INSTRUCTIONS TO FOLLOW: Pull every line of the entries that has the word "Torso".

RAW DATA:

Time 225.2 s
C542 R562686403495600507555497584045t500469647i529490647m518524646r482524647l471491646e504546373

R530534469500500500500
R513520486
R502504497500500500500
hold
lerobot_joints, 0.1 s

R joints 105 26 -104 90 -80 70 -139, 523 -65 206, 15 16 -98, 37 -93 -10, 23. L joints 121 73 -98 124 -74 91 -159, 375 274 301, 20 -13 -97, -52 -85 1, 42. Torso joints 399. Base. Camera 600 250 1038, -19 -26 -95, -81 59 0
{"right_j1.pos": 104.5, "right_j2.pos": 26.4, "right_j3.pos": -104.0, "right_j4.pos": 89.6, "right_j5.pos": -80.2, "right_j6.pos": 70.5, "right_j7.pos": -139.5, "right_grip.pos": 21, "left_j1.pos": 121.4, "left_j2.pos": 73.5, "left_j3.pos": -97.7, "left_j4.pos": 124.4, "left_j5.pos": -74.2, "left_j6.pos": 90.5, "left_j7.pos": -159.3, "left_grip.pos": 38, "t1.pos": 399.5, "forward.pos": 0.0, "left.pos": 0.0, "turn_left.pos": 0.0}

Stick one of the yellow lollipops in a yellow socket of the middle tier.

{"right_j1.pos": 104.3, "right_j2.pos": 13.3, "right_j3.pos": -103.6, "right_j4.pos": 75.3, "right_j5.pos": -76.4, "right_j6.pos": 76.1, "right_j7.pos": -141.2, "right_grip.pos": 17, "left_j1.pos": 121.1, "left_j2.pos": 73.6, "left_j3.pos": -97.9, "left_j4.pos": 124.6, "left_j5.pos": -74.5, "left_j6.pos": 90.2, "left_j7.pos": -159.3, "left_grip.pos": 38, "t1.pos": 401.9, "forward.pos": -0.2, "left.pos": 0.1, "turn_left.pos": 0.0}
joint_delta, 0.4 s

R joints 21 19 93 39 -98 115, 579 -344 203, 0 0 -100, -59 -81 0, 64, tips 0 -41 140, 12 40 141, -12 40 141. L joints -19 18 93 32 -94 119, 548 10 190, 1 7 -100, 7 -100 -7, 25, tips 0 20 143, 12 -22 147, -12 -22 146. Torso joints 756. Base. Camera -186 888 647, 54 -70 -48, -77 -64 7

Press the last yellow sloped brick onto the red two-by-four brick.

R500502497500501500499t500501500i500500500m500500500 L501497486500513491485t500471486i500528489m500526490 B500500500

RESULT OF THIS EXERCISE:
R joints 105 26 -104 90 -80 70 -139, 523 -65 206, 15 16 -98, 37 -93 -10, 23. L joints 121 73 -98 124 -74 91 -159, 375 274 301, 20 -13 -97, -52 -85 1, 42. Torso joints 399. Base. Camera 600 250 1038, -19 -26 -95, -81 59 0
R joints 21 19 93 39 -98 115, 579 -344 203, 0 0 -100, -59 -81 0, 64, tips 0 -41 140, 12 40 141, -12 40 141. L joints -19 18 93 32 -94 119, 548 10 190, 1 7 -100, 7 -100 -7, 25, tips 0 20 143, 12 -22 147, -12 -22 146. Torso joints 756. Base. Camera -186 888 647, 54 -70 -48, -77 -64 7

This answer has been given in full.